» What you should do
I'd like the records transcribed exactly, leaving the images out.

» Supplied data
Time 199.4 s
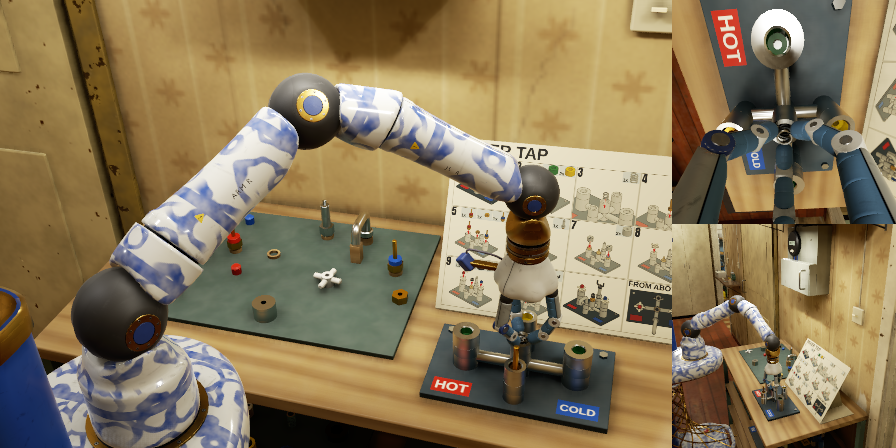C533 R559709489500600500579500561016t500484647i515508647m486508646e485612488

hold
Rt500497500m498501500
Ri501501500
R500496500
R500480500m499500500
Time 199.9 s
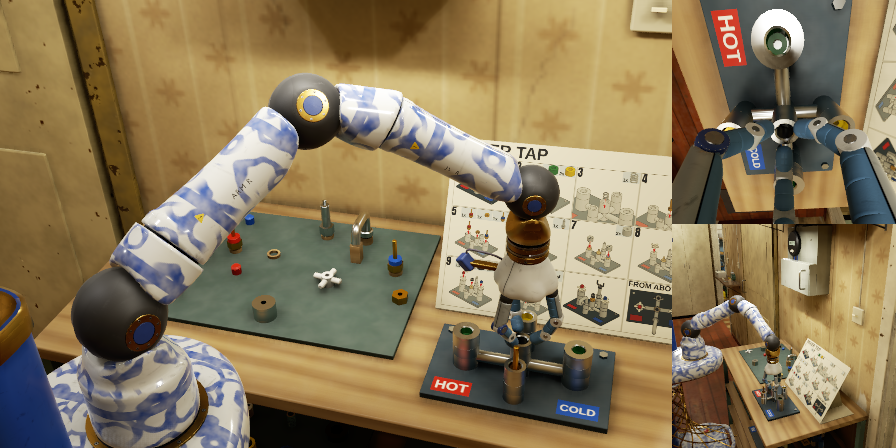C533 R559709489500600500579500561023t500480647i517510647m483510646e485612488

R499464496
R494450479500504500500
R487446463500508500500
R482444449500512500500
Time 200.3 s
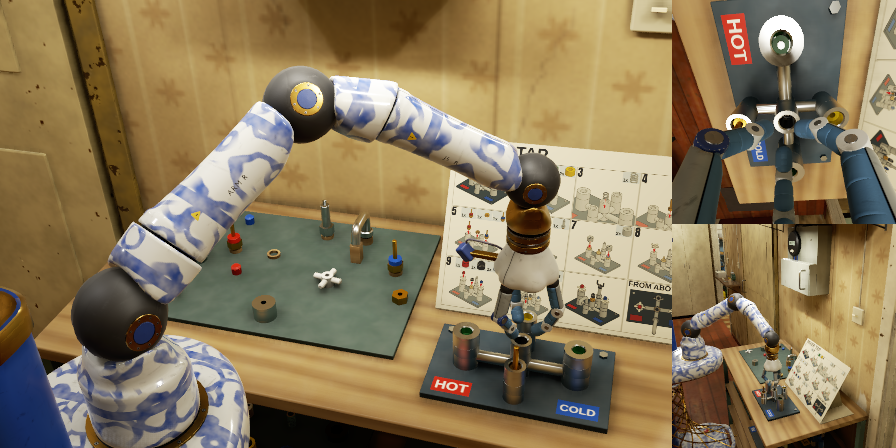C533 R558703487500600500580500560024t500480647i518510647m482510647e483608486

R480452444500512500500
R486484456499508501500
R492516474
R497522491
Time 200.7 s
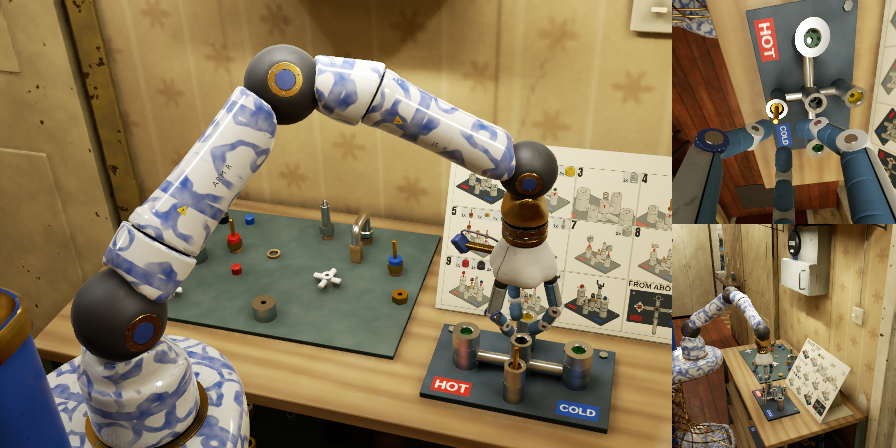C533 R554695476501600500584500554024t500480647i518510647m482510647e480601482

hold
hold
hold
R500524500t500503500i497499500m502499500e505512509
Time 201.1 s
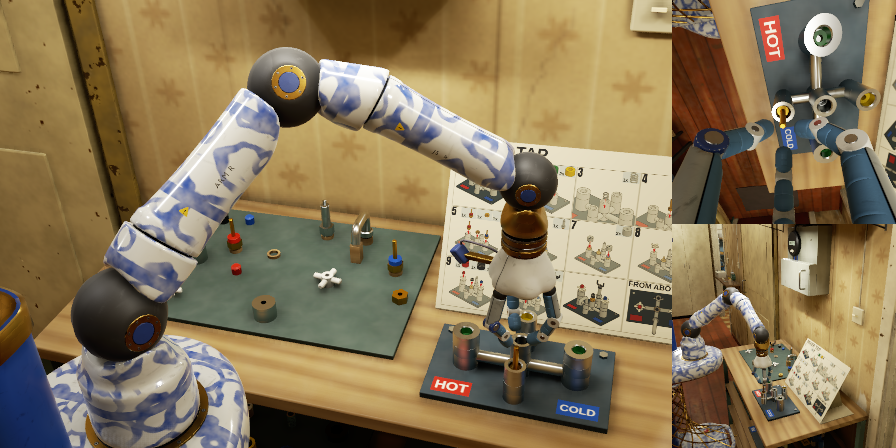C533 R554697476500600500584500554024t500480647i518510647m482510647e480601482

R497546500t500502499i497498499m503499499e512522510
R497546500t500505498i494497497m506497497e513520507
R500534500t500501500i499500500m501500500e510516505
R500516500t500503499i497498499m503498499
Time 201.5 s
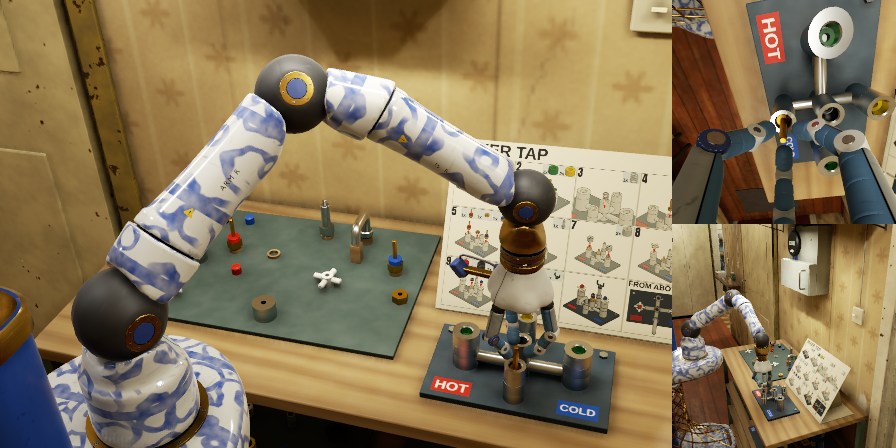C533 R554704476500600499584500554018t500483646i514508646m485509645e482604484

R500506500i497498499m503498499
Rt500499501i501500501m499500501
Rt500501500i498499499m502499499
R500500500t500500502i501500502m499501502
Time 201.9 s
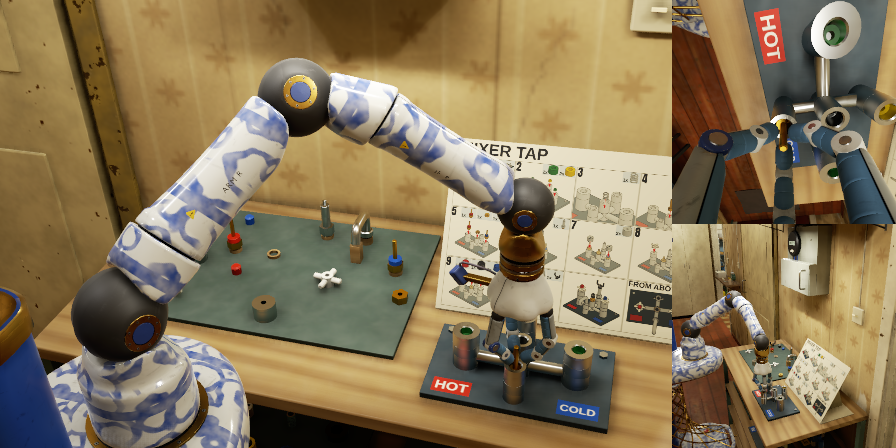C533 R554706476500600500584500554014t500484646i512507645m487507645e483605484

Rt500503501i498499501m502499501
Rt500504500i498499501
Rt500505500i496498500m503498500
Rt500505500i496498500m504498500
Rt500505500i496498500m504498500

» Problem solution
Time 199.4 s
C533 R559709489500600500579500561016t500484647i515508647m486508646e485612488

hold
Rt500497500m498501500
Ri501501500
R500496500
R500480500m499500500
Time 199.9 s
C533 R559709489500600500579500561023t500480647i517510647m483510646e485612488

R499464496
R494450479500504500500
R487446463500508500500
R482444449500512500500
Time 200.3 s
C533 R558703487500600500580500560024t500480647i518510647m482510647e483608486

R480452444500512500500
R486484456499508501500
R492516474
R497522491
Time 200.7 s
C533 R554695476501600500584500554024t500480647i518510647m482510647e480601482

hold
hold
hold
R500524500t500503500i497499500m502499500e505512509
Time 201.1 s
C533 R554697476500600500584500554024t500480647i518510647m482510647e480601482

R497546500t500502499i497498499m503499499e512522510
R497546500t500505498i494497497m506497497e513520507
R500534500t500501500i499500500m501500500e510516505
R500516500t500503499i497498499m503498499
Time 201.5 s
C533 R554704476500600499584500554018t500483646i514508646m485509645e482604484

R500506500i497498499m503498499
Rt500499501i501500501m499500501
Rt500501500i498499499m502499499
R500500500t500500502i501500502m499501502
Time 201.9 s
C533 R554706476500600500584500554014t500484646i512507645m487507645e483605484

Rt500503501i498499501m502499501
Rt500504500i498499501
Rt500505500i496498500m503498500
Rt500505500i496498500m504498500
Rt500505500i496498500m504498500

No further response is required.